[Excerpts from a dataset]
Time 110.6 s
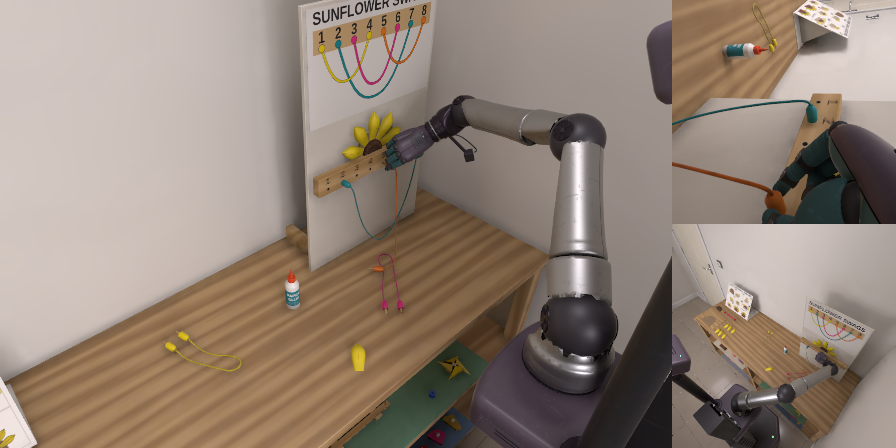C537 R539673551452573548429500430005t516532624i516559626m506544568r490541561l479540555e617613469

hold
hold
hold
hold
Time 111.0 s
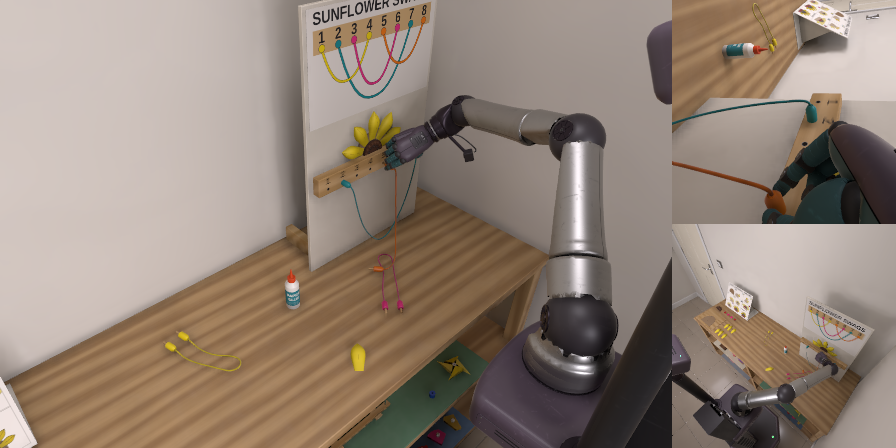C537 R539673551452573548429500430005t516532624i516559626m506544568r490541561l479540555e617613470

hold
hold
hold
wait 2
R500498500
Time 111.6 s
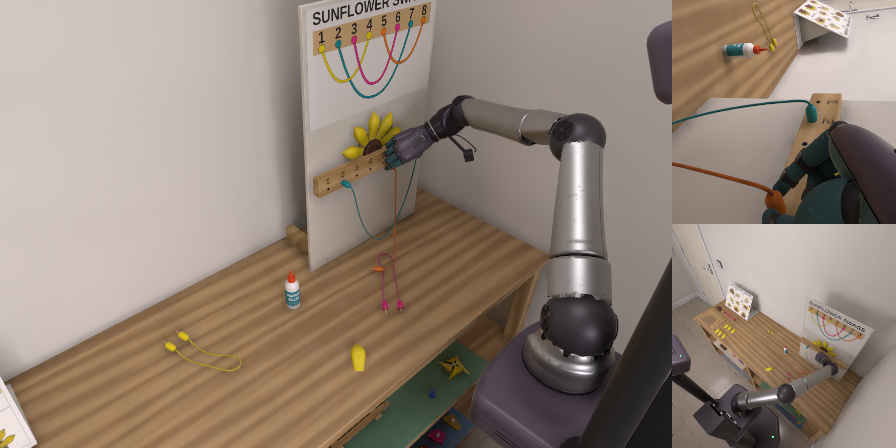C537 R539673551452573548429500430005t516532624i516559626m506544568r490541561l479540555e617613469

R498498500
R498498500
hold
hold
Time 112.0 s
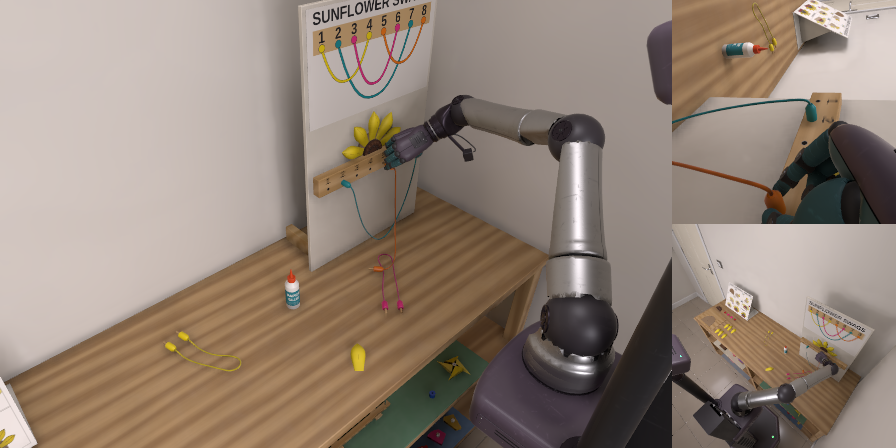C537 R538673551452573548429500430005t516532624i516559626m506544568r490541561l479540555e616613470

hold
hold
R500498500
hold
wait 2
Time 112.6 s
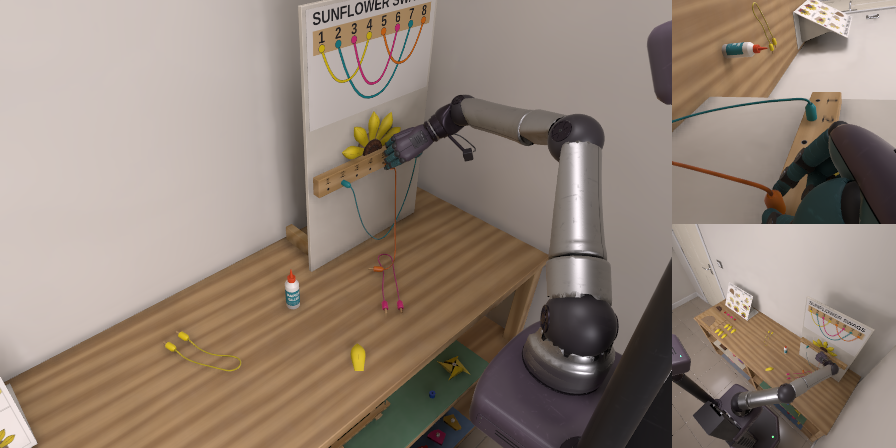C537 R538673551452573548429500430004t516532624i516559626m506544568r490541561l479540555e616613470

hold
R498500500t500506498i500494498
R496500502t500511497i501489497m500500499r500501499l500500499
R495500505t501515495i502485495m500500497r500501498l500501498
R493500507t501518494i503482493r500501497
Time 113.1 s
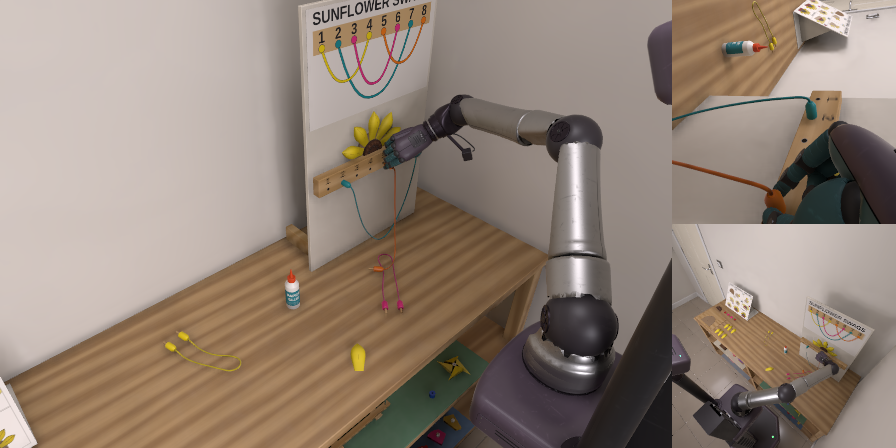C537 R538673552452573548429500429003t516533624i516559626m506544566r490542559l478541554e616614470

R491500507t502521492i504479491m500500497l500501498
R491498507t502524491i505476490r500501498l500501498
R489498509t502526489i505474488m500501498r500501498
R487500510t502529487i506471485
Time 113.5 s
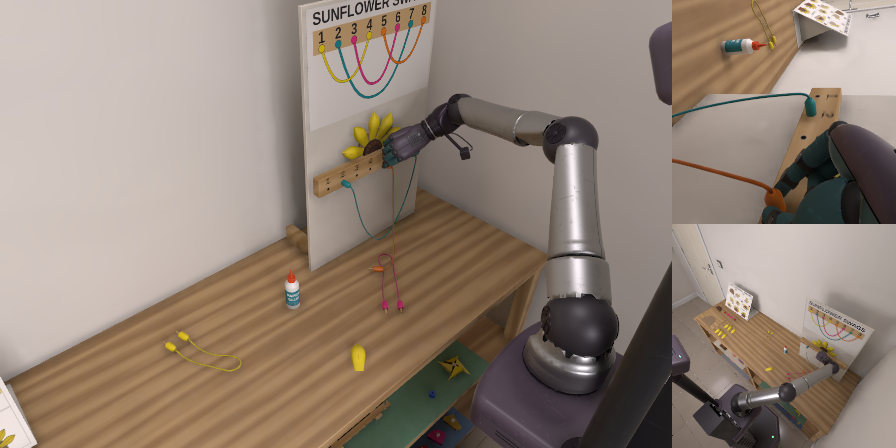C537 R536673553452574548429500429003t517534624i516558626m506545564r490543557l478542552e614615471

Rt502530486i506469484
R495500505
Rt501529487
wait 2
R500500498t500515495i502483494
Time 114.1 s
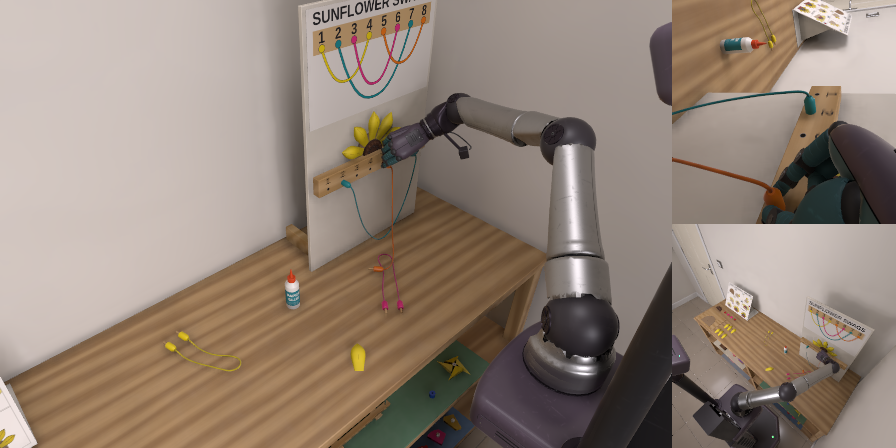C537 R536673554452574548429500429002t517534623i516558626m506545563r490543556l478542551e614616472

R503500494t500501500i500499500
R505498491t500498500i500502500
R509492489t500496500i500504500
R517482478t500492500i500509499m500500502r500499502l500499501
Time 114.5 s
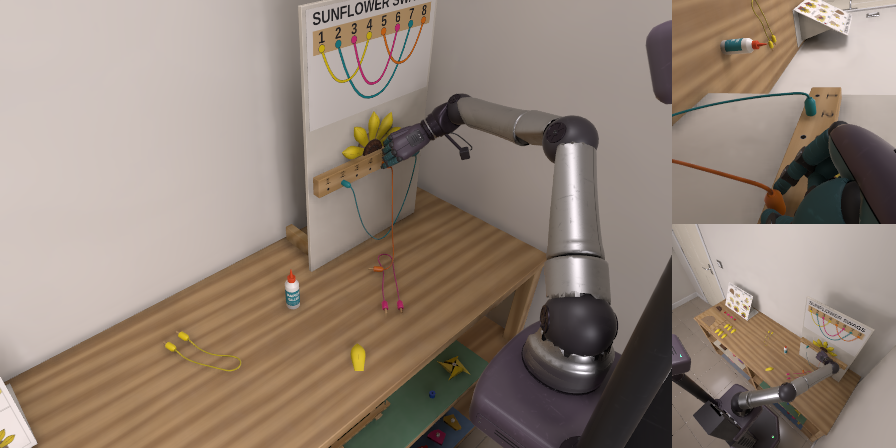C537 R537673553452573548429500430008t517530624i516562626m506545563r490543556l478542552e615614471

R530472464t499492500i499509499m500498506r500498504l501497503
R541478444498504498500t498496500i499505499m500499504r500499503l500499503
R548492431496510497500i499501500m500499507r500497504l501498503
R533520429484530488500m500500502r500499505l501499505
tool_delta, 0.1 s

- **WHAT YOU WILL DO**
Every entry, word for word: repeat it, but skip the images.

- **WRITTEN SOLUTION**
Time 110.6 s
C537 R539673551452573548429500430005t516532624i516559626m506544568r490541561l479540555e617613469

hold
hold
hold
hold
Time 111.0 s
C537 R539673551452573548429500430005t516532624i516559626m506544568r490541561l479540555e617613470

hold
hold
hold
wait 2
R500498500
Time 111.6 s
C537 R539673551452573548429500430005t516532624i516559626m506544568r490541561l479540555e617613469

R498498500
R498498500
hold
hold
Time 112.0 s
C537 R538673551452573548429500430005t516532624i516559626m506544568r490541561l479540555e616613470

hold
hold
R500498500
hold
wait 2
Time 112.6 s
C537 R538673551452573548429500430004t516532624i516559626m506544568r490541561l479540555e616613470

hold
R498500500t500506498i500494498
R496500502t500511497i501489497m500500499r500501499l500500499
R495500505t501515495i502485495m500500497r500501498l500501498
R493500507t501518494i503482493r500501497
Time 113.1 s
C537 R538673552452573548429500429003t516533624i516559626m506544566r490542559l478541554e616614470

R491500507t502521492i504479491m500500497l500501498
R491498507t502524491i505476490r500501498l500501498
R489498509t502526489i505474488m500501498r500501498
R487500510t502529487i506471485
Time 113.5 s
C537 R536673553452574548429500429003t517534624i516558626m506545564r490543557l478542552e614615471

Rt502530486i506469484
R495500505
Rt501529487
wait 2
R500500498t500515495i502483494
Time 114.1 s
C537 R536673554452574548429500429002t517534623i516558626m506545563r490543556l478542551e614616472

R503500494t500501500i500499500
R505498491t500498500i500502500
R509492489t500496500i500504500
R517482478t500492500i500509499m500500502r500499502l500499501
Time 114.5 s
C537 R537673553452573548429500430008t517530624i516562626m506545563r490543556l478542552e615614471

R530472464t499492500i499509499m500498506r500498504l501497503
R541478444498504498500t498496500i499505499m500499504r500499503l500499503
R548492431496510497500i499501500m500499507r500497504l501498503
R533520429484530488500m500500502r500499505l501499505
tool_delta, 0.1 s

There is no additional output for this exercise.